A variety of other system calls exist as well. We will look at just four of them here. The chdir call changes the current working directory. After the call

chdir(“/usr/ast/test”);

an open on the file xyz will open /usr/ast/test/xyz. The concept of a working directory eliminates the need for typing (long) absolute path names all the time.

In UNIX every file has a mode used for protection. The mode includes the read-write-execute bits for the owner, group, and others. The chmod system call makes it possible to change the mode of a file. For example, to make a file readonly by everyone except the owner, one could execute

chmod(“file”, 0644);

The kill system call is the way users and user processes send signals. If a process is prepared to catch a particular signal, then when it arrives, a signal handler is run. If the process is not prepared to handle a signal, then its arrival kills the process (hence the name of the call).

POSIX defines a number of procedures for dealing with time. For example, time just returns the current time in seconds, with 0 corresponding to Jan. 1, 1970 at midnight (just as the day was starting, not ending). On computers using 32-bit words, the maximum value time can return is $2 Sup 32 Base minus 1$ seconds (assuming an unsigned integer is used). This value corresponds to a little over 136 years. Thus in the year 2106, 32-bit UNIX systems will go berserk, not unlike the famous Y2K problem that would have wreaked havoc with the world’s computers in 2000, were it not for the massive effort the IT industry put into fixing the problem. If you currently have a 32-bit UNIX system, you are advised to trade it in for a 64-bit one sometime before the year 2106.

1.6.5 The Windows API

So far we have focused primarily on UNIX. Now it is time to look briefly at Windows. Windows and UNIX differ in a fundamental way in their respective programming models. A UNIX program consists of code that does something or other, making system calls to have certain services performed. In contrast, a Windows program is normally event driven. The main program waits for some event to happen, then calls a procedure to handle it. Typical events are keys being struck, the mouse being moved, a mouse button being pushed, or a USB drive inserted or removed from the computer. Handlers are then called to process the event, update the screen, and update the internal program state. All in all, this leads to a somewhat different style of programming than with UNIX, but since the focus of this book is on operating system function and structure, these different programming models will not concern us much more.
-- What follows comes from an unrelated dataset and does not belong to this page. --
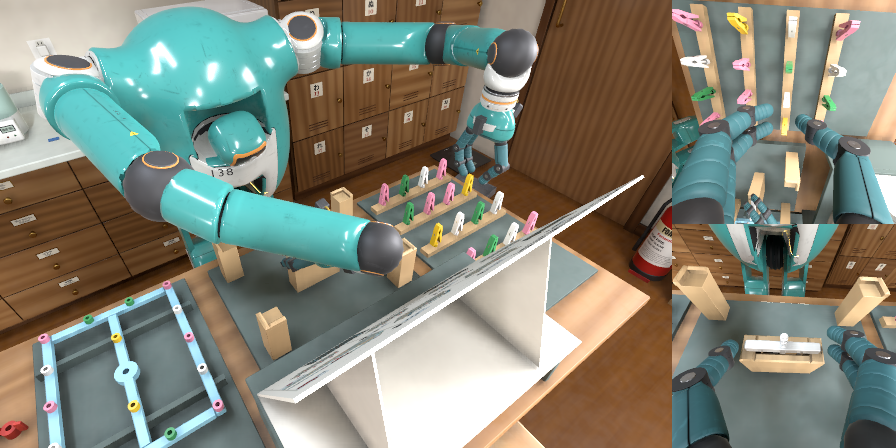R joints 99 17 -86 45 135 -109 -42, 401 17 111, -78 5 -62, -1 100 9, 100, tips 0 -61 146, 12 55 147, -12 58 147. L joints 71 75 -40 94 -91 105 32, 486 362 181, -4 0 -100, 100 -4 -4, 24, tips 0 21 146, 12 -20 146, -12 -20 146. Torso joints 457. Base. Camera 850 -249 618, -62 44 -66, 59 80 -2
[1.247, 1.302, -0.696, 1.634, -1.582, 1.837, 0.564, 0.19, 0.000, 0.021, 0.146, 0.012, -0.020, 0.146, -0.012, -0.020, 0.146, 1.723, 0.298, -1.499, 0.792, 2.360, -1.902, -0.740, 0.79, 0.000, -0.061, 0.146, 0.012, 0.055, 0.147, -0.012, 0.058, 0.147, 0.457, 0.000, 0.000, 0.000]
Of course, Windows also has system calls. With UNIX, there is almost a oneto-one relationship between the system calls (e.g., read) and the library procedures (e.g., read) used to invoke the system calls. In other words, for each system call, there is roughly one library procedure that is called to invoke it, as indicated in Fig. 1-17. Furthermore, POSIX has only on the order of 100 procedure calls.

With Windows, the situation is radically different. To start with, the library calls and the actual system calls are highly decoupled. Microsoft has defined a set of procedures called the WinAPI, Win32 API, or Win64 API (Application Programming Interface) that programmers are expected to use to get operating system services. This interface is (partially) supported on all versions of Windows since Windows 95. By decoupling the API interface that programmer’s use from the actual system calls, Microsoft retains the ability to change the actual system calls in time (even from release to release) without invalidating existing programs. What actually constitutes Win32 is also slightly ambiguous because recent versions of Windows have many new calls that were not previously available. In this section, Win32 means the interface supported by all versions of Windows. Win32 provides compatibility among versions of Windows. Win64 is largely Win32 with bigger pointers so we will focus on Win32 here.
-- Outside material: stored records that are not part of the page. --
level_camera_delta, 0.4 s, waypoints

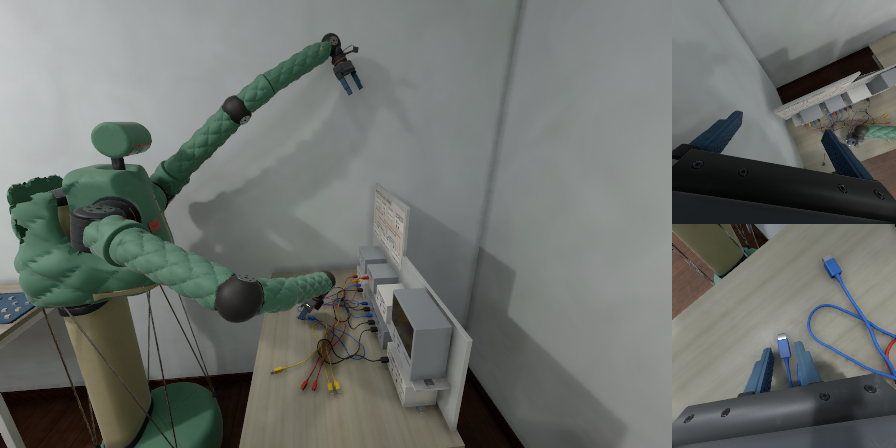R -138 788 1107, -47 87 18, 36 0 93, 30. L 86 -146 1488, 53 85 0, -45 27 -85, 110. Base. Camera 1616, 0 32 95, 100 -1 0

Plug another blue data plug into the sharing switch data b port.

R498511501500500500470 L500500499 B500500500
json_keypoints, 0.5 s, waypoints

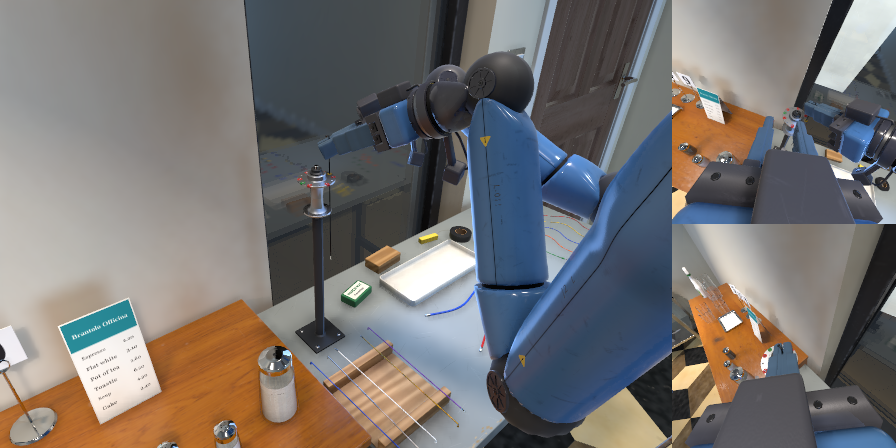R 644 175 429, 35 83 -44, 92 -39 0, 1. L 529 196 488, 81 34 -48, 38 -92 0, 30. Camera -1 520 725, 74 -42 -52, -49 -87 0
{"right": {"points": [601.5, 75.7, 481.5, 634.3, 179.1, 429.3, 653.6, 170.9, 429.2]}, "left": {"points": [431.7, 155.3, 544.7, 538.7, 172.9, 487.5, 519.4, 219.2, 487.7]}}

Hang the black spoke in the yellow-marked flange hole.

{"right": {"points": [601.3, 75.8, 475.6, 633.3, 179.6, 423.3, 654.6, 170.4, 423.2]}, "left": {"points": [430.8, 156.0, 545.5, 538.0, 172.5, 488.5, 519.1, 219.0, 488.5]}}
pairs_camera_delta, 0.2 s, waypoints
The number of Win32 API calls is extremely large, numbering in the thousands. Furthermore, while many of them do invoke system calls, a substantial number are carried out entirely in user space. As a consequence, with Windows it is impossible to see what is a system call (i.e., performed by the kernel) and what is simply a user-space library call. In fact, what is a system call in one version of Windows may be done in user space in a different version, and vice versa. When we discuss the Windows system calls in this book, we will use the Win32 procedures (where appropriate) since Microsoft guarantees that these will be stable over time. But it is worth remembering that not all of them are true system calls (i.e., traps to the kernel).

The Win32 API has a huge number of calls for managing windows, geometric figures, text, fonts, scrollbars, dialog boxes, menus, and other features of the GUI. To the extent that the graphics subsystem runs in the kernel (true on some versions of Windows but not on all), these are system calls; otherwise they are just library calls. Should we discuss these calls in this book or not? Since they are not really related to the function of an operating system, we have decided not to, even though they may be carried out by the kernel. Readers interested in the Win32 API should consult one of the many books on the subject (e.g., Yosifovich, 2020).
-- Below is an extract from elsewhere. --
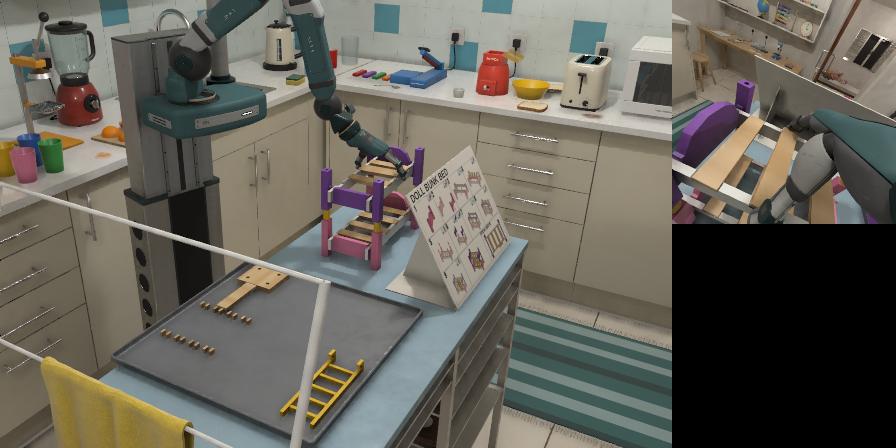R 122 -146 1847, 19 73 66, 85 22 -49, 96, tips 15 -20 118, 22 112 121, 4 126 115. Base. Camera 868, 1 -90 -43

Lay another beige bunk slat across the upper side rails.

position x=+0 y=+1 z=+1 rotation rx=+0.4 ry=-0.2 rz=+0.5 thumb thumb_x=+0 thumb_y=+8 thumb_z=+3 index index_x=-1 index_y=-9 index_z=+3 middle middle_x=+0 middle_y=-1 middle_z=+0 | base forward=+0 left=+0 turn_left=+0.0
Even introducing all the Win32 API calls here is out of the question, so we will restrict ourselves to those calls that roughly correspond to the functionality of the UNIX calls listed in Fig. 1-18. These are listed in Fig. 1-23.

Figure 1-23

UNIX	Win32	Description
fork	CreateProcess	Create a new process
waitpid	WaitForSingleObject	Can wait for a process to exit
execve	( none)	$CreateProcess = fork + execve$
exit	ExitProcess	Terminate execution
open	CreateFile	Create a file or open an existing file
close	CloseHandle	Close a file
read	ReadFile	Read data from a file
write	WriteFile	Write data to a file
Iseek	SetFilePointer	Move the file pointer
stat	GetFileAttributesEx	Get various file attributes
mkdir	CreateDirectory	Create a new directory
rmdir	RemoveDirectory	Remove an empty directory
link	(none)	Win32 does not support links
unlink	DeleteFile	Destroy an existing file
mount	(none)	Win32 does not support mount
umount	(none)	Win32 does not support mount, so no umount
chdir	SetCurrentDirectory	Change the current working directory
chmod	(none)	Win32 does not support security (although NT does)
kill	(none)	Win32 does not support signals
time	GetLocal Time	Get the current time

The Win32 API calls that roughly correspond to the UNIX calls of Fig. 1-18. It is worth emphasizing that Windows has a very large number of other system calls, most of which do not correspond to anything in UNIX.

Let us now briefly go through the list of Fig. 1-23. CreateProcess creates a new process. It does the combined work of fork and execve in UNIX. It has many parameters specifying the properties of the newly created process. Windows does not have a process hierarchy like UNIX does, so there is no concept of a parent process and a child process. After a process is created, the creator and createe are equals. WaitForSingleObject is used to wait for an event. Many possible events can be waited for. If the parameter specifies a process, then the caller waits for the specified process to exit, which is done using ExitProcess.

The next six calls operate on files and are functionally similar to their UNIX counterparts although they differ in the parameters and details. Still, files can be opened, closed, read, and written pretty much as in UNIX. The SetFilePointer and GetFileAttributesEx calls set the file position and get some of the file attributes.

Windows has directories and they are created with CreateDirectory and RemoveDirectory API calls, respectively. There is also a notion of a current directory, set by SetCurrentDirectory. The current time of day is acquired using GetLocalTime.

The Win32 interface does not have links to files, mounted file systems, security, or signals, so the calls corresponding to the UNIX ones do not exist. Of course, Win32 has a huge number of other calls that UNIX does not have, especially for managing the GUI. For instance, Windows 11 has an elaborate security system and also supports file links.

One last note about Win32 is perhaps worth making. Win32 is not a terribly uniform or consistent interface. The main culprit here was the need to be backward compatible with the previous 16-bit interface used in Windows 3.x.